While serum-based anti-venoms can cause anaphylactic shock, monoclonal antibodies are primarily produced and purified in a way that ensures they are generally safe, Sok said.
“We think that with these monoclonals we'll be able to have a more consistent product … and have a product that's going to be safer in terms of toxicity,” he added.
There are hopes that a safer, more effective product could improve trust in local health systems to treat snakebites, Habib said.
Success comes with affordability
Even if researchers develop this product, affordability is still a challenge. According to the report published by IAVI and Wellcome Trust, there are few, if any, monoclonal antibodies registered in low-income countries, and those that are available in middle-income countries are “prohibitively expensive.”
The report recommends the application of new technologies to lower the cost of developing these medicines. Costs can also be cut by changing the ways in which monoclonal antibodies are packaged, stored, and delivered to patients, as well as through local production and new business models.
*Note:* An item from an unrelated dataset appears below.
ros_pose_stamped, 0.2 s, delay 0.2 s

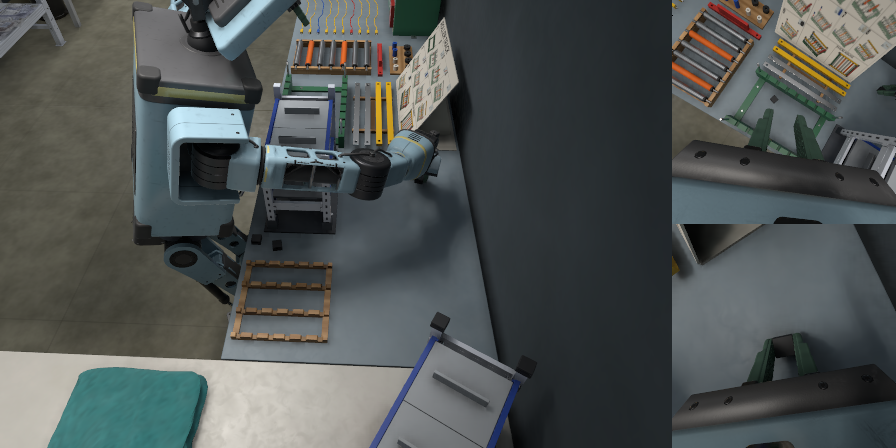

Experts also suggest that funding from Gavi, the Vaccine Alliance and philanthropic foundations could subsidize treatments with an initial investment followed by a “self-sustaining revolving fund model” for sub-Saharan African countries as a way of making treatments affordable.
“If we produce monoclonal antibodies that work — that's a great scientific achievement. But if we can't make it affordable to the people who need it most, then it's not really much of a success,” Sok said.
Oct. 20, 2020: This piece has been updated to clarify the funding for the Scientific Research Partnership for Neglected Tropical Snakebite consortium and to reflect the limited number of monoclonal antibody solutions for infectious diseases.